Demand for oil “is contracting two or three times as fast as supply,” said Bob McNally, president of oil consulting firm Rapidan Energy. He called the price collapse and global oversupply of oil that has filled all available storage containers a “brutal but efficient” way to “persuade producers to keep oil under the crust.”
The industry’s collapse ripples through other sectors of the economy, affecting spending and employment in retail, housing, autos, and banking, among others.
A Wichita State University study of the economic impact of Kansas’s oil industry calculated that every dollar earned by an oil worker meant almost $2 earned by workers in other fields; and that every job the oil industry gained or lost translated to three additional jobs created or erased in other sectors.
TREND FORECAST: Should tensions continue to escalate in the Middle East, so too will oil prices.
With the world transfixed on the coronavirus, barely reported are the acts of war and war talk in the region.
Over the past few weeks, Israel launched numerous airstrikes against targets in Syria. Yesterday’s strikes near the capital city of Damascus killed at least seven people.
It was also reported by Syrian state media that two U.S. soldiers are missing in action after the vehicle they were in was attacked. The Pentagon denies the claim. 
In oil-rich Libya, civil war rages as the former CIA-backed Gen. Khalifa Hafter announced that his Libyan National Army (LNA), not the UN-anointed Government of National Accord (GNA), has a “popular mandate” to rule, and he will be taking over the country.
Little Speed Boats “Harass” U.S. War
On 15 April, six U.S. military warships patrolling the Persian Gulf near Iran, some 7,000 miles from America, were followed by a group of lightly armed Iranian speedboats.

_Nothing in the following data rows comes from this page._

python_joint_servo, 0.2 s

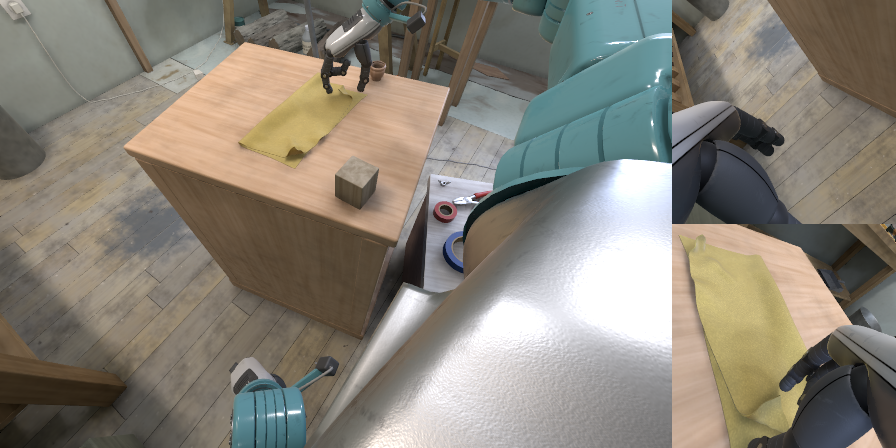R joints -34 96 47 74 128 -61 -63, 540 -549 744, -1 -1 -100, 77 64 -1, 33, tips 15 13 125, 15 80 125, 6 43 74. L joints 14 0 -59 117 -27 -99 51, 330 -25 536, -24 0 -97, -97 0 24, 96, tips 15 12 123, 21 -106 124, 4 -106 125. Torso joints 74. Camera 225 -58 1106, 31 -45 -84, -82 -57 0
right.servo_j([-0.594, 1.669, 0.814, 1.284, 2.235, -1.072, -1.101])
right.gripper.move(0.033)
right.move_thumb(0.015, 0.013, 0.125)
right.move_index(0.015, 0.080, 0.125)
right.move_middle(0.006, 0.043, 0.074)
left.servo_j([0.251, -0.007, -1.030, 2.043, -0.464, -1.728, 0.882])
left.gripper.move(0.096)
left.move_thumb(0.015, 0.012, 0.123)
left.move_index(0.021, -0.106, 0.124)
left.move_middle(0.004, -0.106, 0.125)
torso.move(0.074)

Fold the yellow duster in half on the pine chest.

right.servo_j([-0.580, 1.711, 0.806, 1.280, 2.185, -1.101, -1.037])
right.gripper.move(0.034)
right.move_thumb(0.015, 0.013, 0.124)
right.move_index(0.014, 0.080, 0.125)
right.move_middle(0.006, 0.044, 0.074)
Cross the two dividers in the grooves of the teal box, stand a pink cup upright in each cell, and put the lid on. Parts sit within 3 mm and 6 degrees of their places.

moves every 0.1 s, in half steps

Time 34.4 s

 In response, U.S. naval officials described as “dangerous and harassing approaches,” which included buzzing through spaces between the convoy and coming within ten yards of one of the ships.
 For about an hour, the Iranian boats continued their maneuvers near the U.S. fleet, which was conducting a military exercise off the Iranian coast.
 In response to the Iranian tactic, President Trump tweeted on 22 April: “I have instructed the United States Navy to shoot down and destroy any and all Iranian gunboats if they harass our ships at sea.”
The Vice Chairman of the Joints Chief of Staff, General John Hyten, supported President Trump’s threat, adding, “Well, I’ll just say that every capability that we deploy, every ship that deploys into harm’s way has the inherent right of self-defense… What that means is if we see a hostile act, if we see hostile intent, we have the right to respond up to and including lethal force.”
If tensions increase and military actions escalate, oil prices could sharply spike, possibly soaring above $80 per barrel for Brent Crude. Should they reach near or at that level, the high cost of oil in a rapidly declining world economy will push the global economy deeper into the “Greatest Depression.”